I almost don't know how to begin this post. When I met with Therapist a couple of months ago he said that I was in "working" mode, and that I had been there for nearly eight months. He told me that when we first met in August I was numb (and I was so much better then than I has been six months prior to that--I wonder what he would have thought of me if he'd met me at the very beginning of my counseling adventure). Apparently, being in "working" mode means that I'm no longer ignoring things and am actively seeking resolution to whatever is bothering me. Therapist said that most people will be in that mode for short intense periods of time (3 to 6 weeks), then take a break to regroup and begin again. He's been a little concerned because my short intense times have stretched into a very long period of intensity with no rest times. He told me he doesn't want to interrupt the work I'm doing, but he believes that the lack of down time has contributed to my nightmares, relationship insecurities, high stress, return to unhealthy coping mechanisms and depression. I told him I didn't know how to stop. He didn't have any suggestions.
In retrospect, I'm grateful that I didn't take time off, regardless of the cost. I believe Therapist may be one of the few people who could connect with me and help me find the things I need to discover in order to find peace--and he's leaving. I've been blessed to have the past nine months with him. I trust him and I've found the guidance he's given me incredibly helpful. He was comparing me to a typical client and he said: "Sam, if there is a choice between taking a long, gently winding path to the tip of a mountain, or scaling a sheer cliff, you'll take the second option every time." I'm sure he meant that I always do things the hard way, but I prefer to believe that he was complimenting me on my rock-climbing skills--or maybe he just means I'm a very hard worker--or that I have a remarkable fitness level. Regardless, I have worked incessantly in the past few months.
Things I have accomplished:
1. I was able to cry. Not often. Not as I would have liked to, and I'm still afraid that someday the tears will start and everyone will have to build an ark in order to survive the flood that will ensue. And I'm also afraid that when that happens I'll be alone. Perhaps it's selfish of me, but I really would like to have someone with me then, because for most of my life I have forced myself to endure any heartache alone, embarassed that someone might see and think less of me because I was weak. I'm ready to face that--because I finally believe that there are a few people who will love me even when I'm vulnerable and who won't feel it an emotional intrusion if I need to be held for a moment.
2. I researched all that I could in conjunction with my situation and applied that research to myself. I researched abuse, support groups, pedophilia, control, manipulation, relationships, parenting, loss, grief, addictive behaviors, coping devises, dreams, depression, side-effects of stress, body language, humor, emotions, faith, the atonement, the nature of God, and many other pertinent topics. It wasn't always fun. It was definitely worth it.

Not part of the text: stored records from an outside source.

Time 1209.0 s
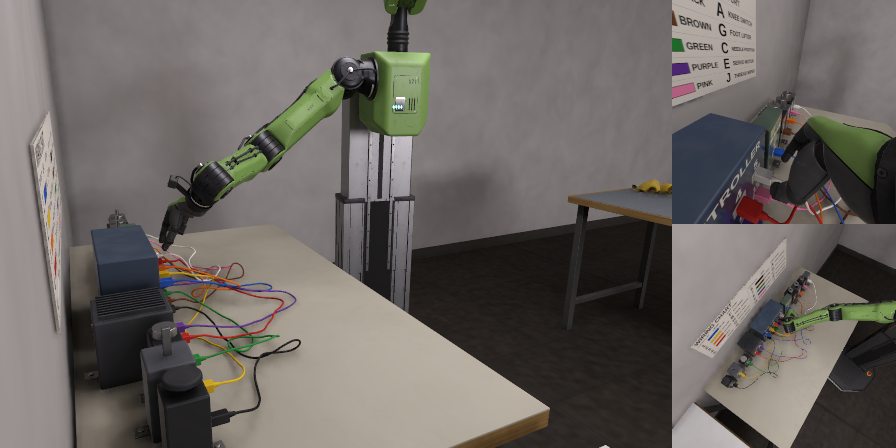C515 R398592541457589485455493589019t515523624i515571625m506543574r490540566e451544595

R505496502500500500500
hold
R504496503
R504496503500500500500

3. I met with David. I had lunch with him. As Tolkien Boy is my witness, I was delightful and charming and I'm certain he wants to be my best friend for the rest of our lives. It was horrible. But Therapist said that he will spend years with clients helping them get to the point where they will accept the suggestion that a meeting might someday take place. I not only did that, but I initiated and followed through with the meeting (he says that's "freaking awesome!!") without him even suggesting I do so, and I'm better because of it. I don't want to do it again. I'll be okay if I have to.
4. I have finally let my husband go. By this I mean that for most of our marriage I have been stabilized by the fact that there was one person in all the world who loves me no matter what. He's seen me sad, ugly, naked, miserable, sick, angry, confused, and pregnant. And he still loves me. However, when he has gone on business trips or anytime he has had to leave me alone, I've been insecure and miserable. And I've made him miserable because of it. Fortunately, I married someone who understands the root causes of my poor behavior and who makes allowances for it, or he would have left long ago. But I've finally grown up. I made an extended solo journey without my husband for the first time since we were married. I was gone for a week. I did not depend on him in any way. We've both done some individual travelling lately and it's doesn't bother me. Darrin's trying to adjust to my new emotional independence, and while he's happy for me, it's definitely new for him. But it's really good for us both.